Law 11 - Offside 11/1/2012

RE: Retired Adult

Dimitris of Thessaloniki, Greece asks...

This question is a follow up to question 26965

OK many thanks about the multiple answers, but i would like to have a follow up question.

Here is an identical situation of my original question that i have 2 things to ask.
Here is the link with the situation which is identical to what i've originally described:

There are 2 things i would like to ask:

a)First, does the exposed and in an offside position player(red shirt), which is in front of the GK and by obstructing his vision, commits a violation of an offside or not? ASSUMING(in case you do not share this opinion) that the (red)player does indeed obstruct GK's vision!
According to your previous arguments it's the exact same situation with my original example, since the exposed player does not prevent the GK to play the ball, since the GK has not even the slightest chance to play the ball.
But do you share this opinion of no offside violation at all or you would call for an offside violation?

b)Secondly do you believe it's a penalty violation?
I personally don't see any purpose on the defender to play the ball(too close/shoot relatively strong/time of reaction minimal) so no direct free kick and so no penalty at all, but what is your opinion about that also?
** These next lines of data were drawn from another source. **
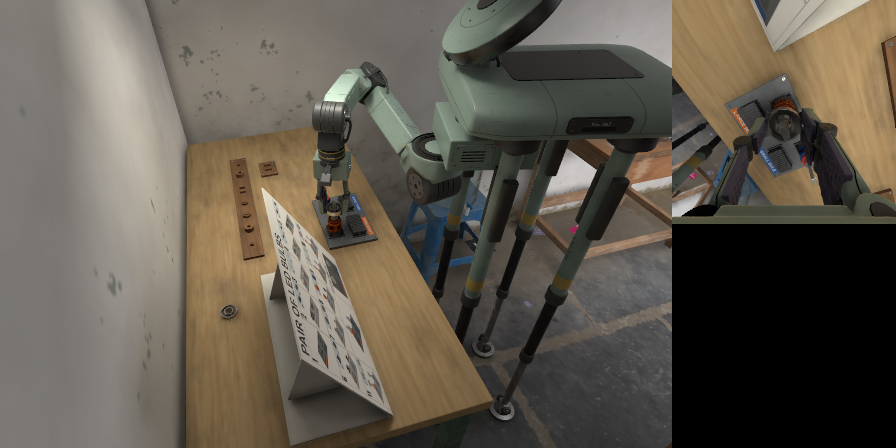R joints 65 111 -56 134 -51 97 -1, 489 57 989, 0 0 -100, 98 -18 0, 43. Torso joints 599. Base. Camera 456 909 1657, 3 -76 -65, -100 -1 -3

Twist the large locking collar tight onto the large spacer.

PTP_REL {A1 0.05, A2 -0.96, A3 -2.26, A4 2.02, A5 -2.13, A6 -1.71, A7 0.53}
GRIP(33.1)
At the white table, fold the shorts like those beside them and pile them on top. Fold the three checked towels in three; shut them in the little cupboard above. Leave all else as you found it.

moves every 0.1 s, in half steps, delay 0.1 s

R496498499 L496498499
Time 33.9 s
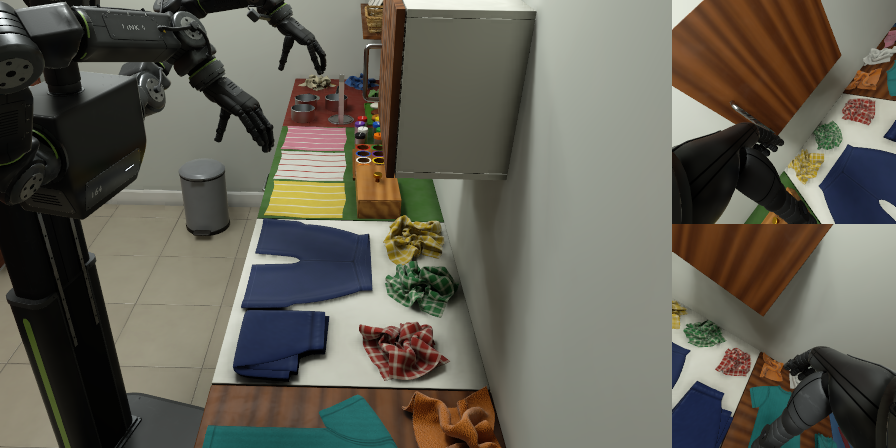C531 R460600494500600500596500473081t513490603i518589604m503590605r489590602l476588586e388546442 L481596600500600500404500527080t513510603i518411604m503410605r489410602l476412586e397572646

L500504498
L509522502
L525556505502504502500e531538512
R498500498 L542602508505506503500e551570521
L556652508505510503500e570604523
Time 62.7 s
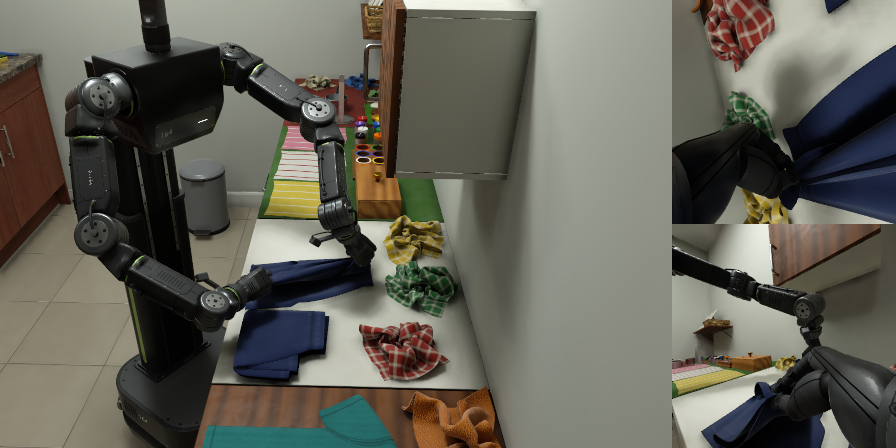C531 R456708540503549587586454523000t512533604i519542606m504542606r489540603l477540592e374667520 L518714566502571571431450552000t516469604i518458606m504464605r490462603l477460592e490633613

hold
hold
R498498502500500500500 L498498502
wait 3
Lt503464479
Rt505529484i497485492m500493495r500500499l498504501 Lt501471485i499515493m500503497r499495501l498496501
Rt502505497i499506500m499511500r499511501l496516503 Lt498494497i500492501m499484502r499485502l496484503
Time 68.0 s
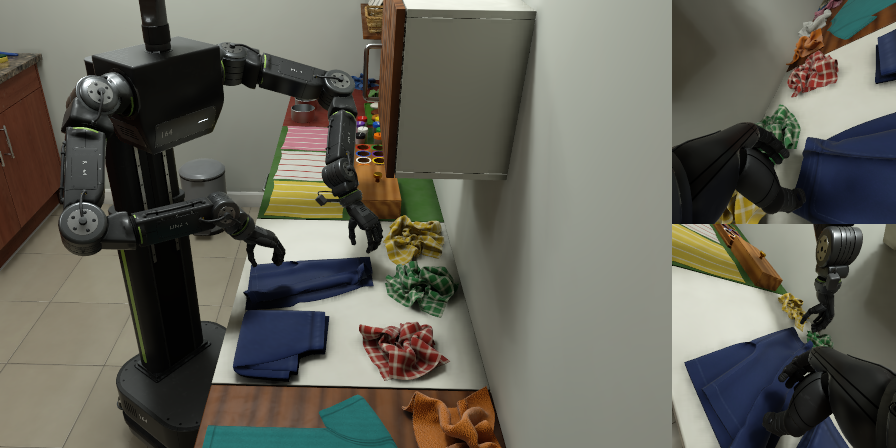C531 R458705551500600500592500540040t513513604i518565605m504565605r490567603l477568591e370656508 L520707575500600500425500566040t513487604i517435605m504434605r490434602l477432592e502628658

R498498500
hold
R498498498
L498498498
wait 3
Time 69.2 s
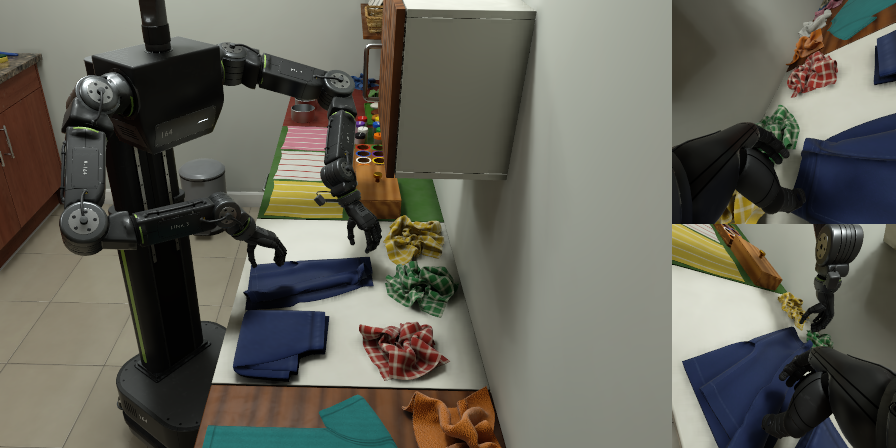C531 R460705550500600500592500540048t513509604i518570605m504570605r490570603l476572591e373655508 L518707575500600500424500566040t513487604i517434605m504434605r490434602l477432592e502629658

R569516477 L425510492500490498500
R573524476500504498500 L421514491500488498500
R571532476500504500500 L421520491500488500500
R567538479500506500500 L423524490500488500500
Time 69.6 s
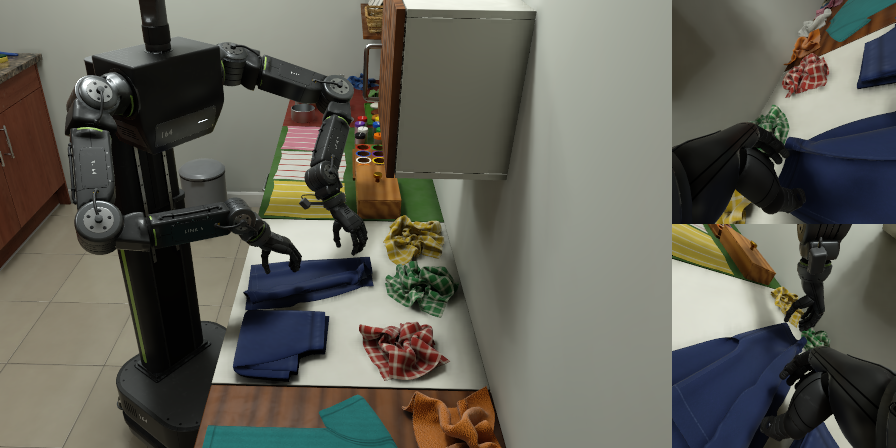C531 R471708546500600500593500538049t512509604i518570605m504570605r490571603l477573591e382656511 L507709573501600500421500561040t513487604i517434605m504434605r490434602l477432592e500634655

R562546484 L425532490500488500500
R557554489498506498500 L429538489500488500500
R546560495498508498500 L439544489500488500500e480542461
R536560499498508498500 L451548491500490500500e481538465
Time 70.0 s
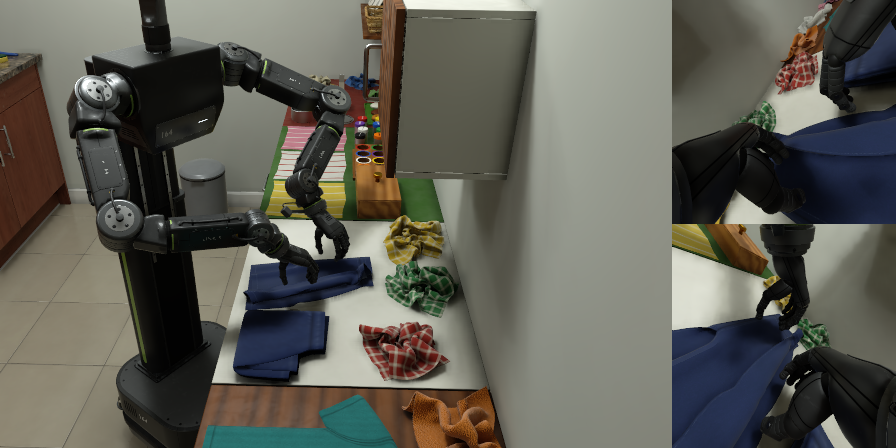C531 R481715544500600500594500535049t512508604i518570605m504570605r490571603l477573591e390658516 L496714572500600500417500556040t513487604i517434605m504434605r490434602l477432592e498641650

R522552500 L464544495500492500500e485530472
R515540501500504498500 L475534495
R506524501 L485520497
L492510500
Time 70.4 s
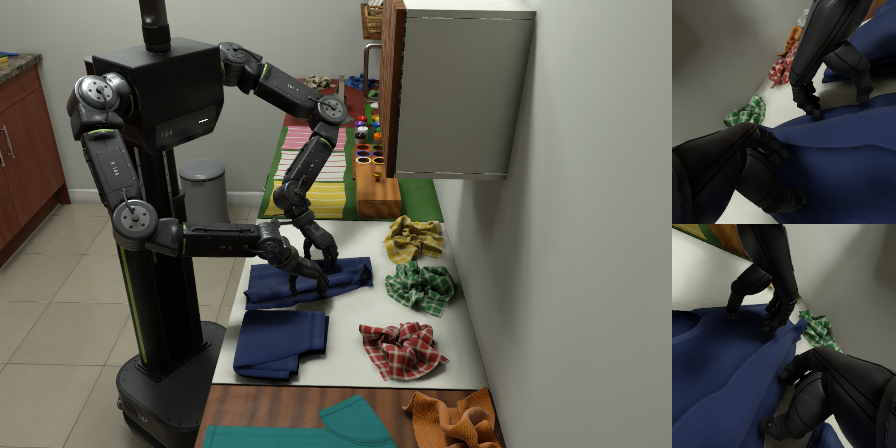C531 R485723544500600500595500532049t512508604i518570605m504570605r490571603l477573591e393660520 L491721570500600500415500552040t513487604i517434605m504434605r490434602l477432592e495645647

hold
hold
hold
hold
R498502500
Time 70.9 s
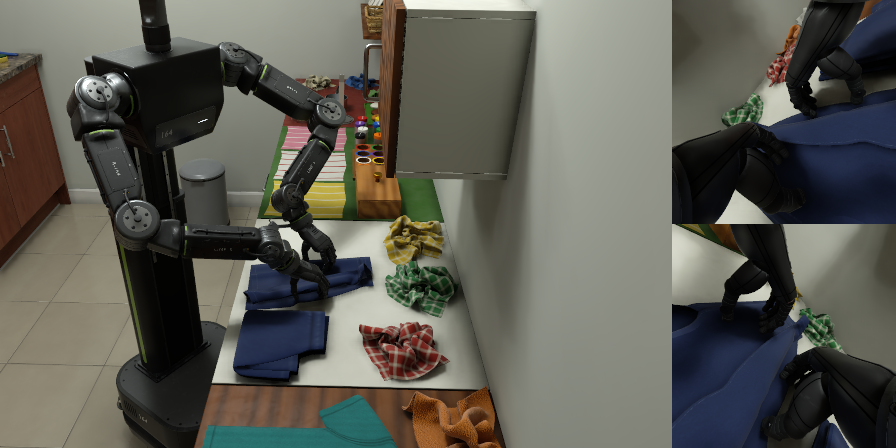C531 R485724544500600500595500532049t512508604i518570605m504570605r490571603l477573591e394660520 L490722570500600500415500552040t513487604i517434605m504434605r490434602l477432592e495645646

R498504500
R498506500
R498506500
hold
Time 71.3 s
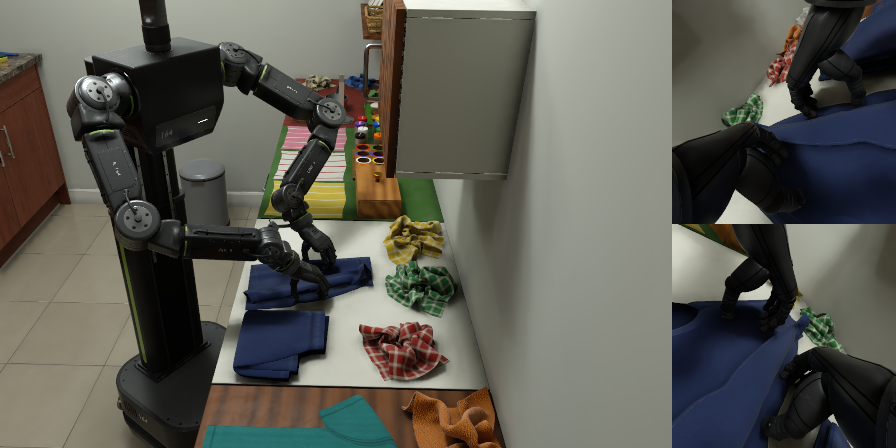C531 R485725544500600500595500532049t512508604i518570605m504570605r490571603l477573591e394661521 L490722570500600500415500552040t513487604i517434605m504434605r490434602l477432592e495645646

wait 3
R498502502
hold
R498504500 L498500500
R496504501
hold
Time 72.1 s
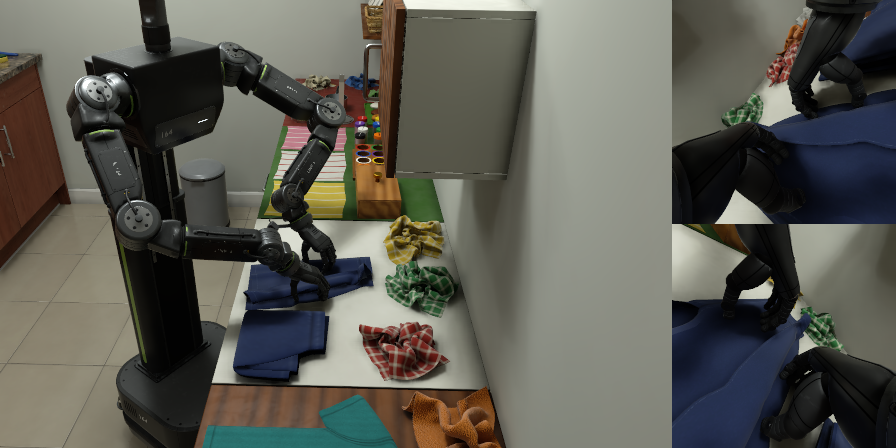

Many thanks in advance again!

Answer provided by Referee Joe McHugh

Hi Dimitris
On the offside question there is no offside offence here. The player in an offside position has not interfered with an opponent. Had the ball got past the defender then there was a possibility that the offside positioned player was interfering with the goalkeeper's ability to play the ball by obstructing his line of vision to the ball which then makes it an offside offence. Until that happens though there is no offence. That is entirely consistent with my previous answer and it is shared by the AR who does not raise his flag
As regards the penalty call it is a difficult one. His arm action looks suspicious to me and the referee is very well positioned to make the call. The defender seems to make a move to the ball with his arm which does make him bigger. If it was not given I believe there would be equal calls for the award of the penalty and therein lies the challenge for the referee. I have given one of these recently just like this and my thinking at the time was that the player made no effort to avoid the ball..
So in the scenario in the video the penalty award was 'in the opinion of 'the referee. Offside could not be used as a reason to not award the penalty and the only possible reason to not award the penalty was that the handling was not deliberate. Another referee on another day might have waved it away and there would be questions asked as to why the penalty kick was not given. That is just part of the game.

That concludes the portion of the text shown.